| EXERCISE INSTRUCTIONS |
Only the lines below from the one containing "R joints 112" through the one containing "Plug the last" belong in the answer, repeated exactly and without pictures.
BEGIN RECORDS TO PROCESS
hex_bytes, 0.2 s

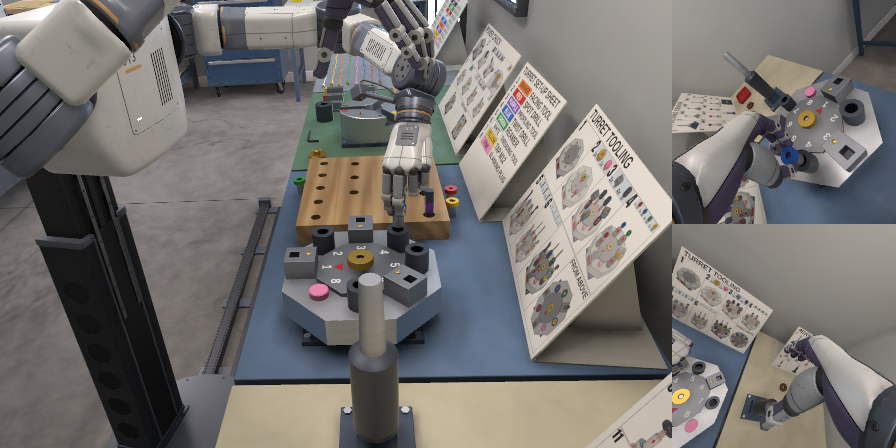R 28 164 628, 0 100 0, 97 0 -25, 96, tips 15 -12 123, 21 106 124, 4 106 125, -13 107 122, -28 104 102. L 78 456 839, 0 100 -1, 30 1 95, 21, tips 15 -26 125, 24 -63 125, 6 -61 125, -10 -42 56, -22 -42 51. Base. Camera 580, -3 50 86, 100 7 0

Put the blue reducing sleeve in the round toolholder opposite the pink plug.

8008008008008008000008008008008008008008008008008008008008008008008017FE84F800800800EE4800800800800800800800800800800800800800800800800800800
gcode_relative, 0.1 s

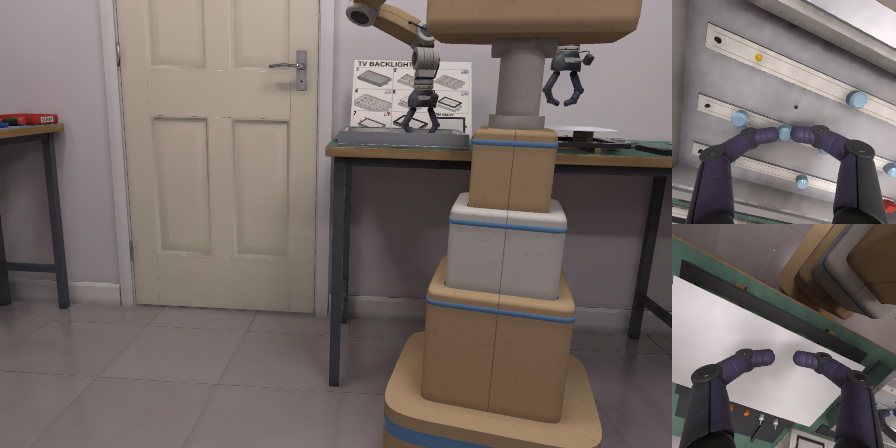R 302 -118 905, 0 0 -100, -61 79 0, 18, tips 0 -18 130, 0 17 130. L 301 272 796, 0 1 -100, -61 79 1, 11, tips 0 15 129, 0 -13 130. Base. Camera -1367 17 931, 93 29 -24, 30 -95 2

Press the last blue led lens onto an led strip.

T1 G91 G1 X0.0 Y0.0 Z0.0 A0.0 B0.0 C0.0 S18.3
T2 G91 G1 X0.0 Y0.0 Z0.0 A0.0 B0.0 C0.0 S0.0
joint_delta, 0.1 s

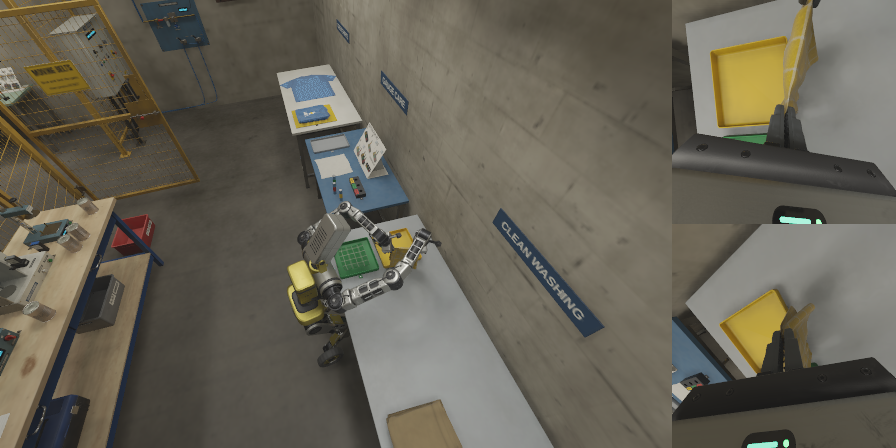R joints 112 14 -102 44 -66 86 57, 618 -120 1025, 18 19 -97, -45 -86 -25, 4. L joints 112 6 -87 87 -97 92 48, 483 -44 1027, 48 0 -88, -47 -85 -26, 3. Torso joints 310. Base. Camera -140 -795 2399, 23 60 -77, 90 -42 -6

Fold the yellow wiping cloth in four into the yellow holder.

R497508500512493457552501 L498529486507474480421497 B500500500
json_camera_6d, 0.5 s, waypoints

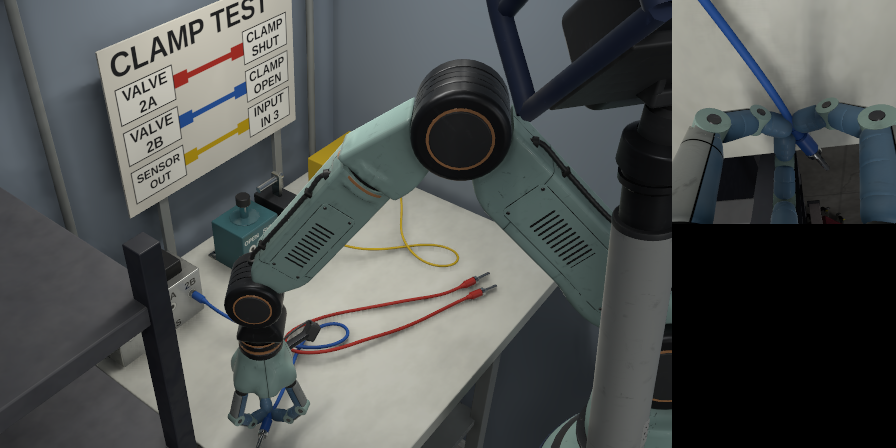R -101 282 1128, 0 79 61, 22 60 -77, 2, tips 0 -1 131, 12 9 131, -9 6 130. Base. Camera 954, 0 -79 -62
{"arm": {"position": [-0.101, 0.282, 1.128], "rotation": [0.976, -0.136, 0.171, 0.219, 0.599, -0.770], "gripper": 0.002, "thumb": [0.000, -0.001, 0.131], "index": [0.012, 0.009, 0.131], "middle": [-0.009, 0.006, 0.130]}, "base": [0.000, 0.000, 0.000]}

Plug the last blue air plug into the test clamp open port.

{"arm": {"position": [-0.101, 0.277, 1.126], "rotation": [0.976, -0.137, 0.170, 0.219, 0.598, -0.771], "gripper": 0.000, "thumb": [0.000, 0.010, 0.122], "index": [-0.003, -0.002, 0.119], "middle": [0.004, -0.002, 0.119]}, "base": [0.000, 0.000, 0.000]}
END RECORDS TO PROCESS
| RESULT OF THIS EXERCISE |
R joints 112 14 -102 44 -66 86 57, 618 -120 1025, 18 19 -97, -45 -86 -25, 4. L joints 112 6 -87 87 -97 92 48, 483 -44 1027, 48 0 -88, -47 -85 -26, 3. Torso joints 310. Base. Camera -140 -795 2399, 23 60 -77, 90 -42 -6

Fold the yellow wiping cloth in four into the yellow holder.

R497508500512493457552501 L498529486507474480421497 B500500500
json_camera_6d, 0.5 s, waypoints

R -101 282 1128, 0 79 61, 22 60 -77, 2, tips 0 -1 131, 12 9 131, -9 6 130. Base. Camera 954, 0 -79 -62
{"arm": {"position": [-0.101, 0.282, 1.128], "rotation": [0.976, -0.136, 0.171, 0.219, 0.599, -0.770], "gripper": 0.002, "thumb": [0.000, -0.001, 0.131], "index": [0.012, 0.009, 0.131], "middle": [-0.009, 0.006, 0.130]}, "base": [0.000, 0.000, 0.000]}

Plug the last blue air plug into the test clamp open port.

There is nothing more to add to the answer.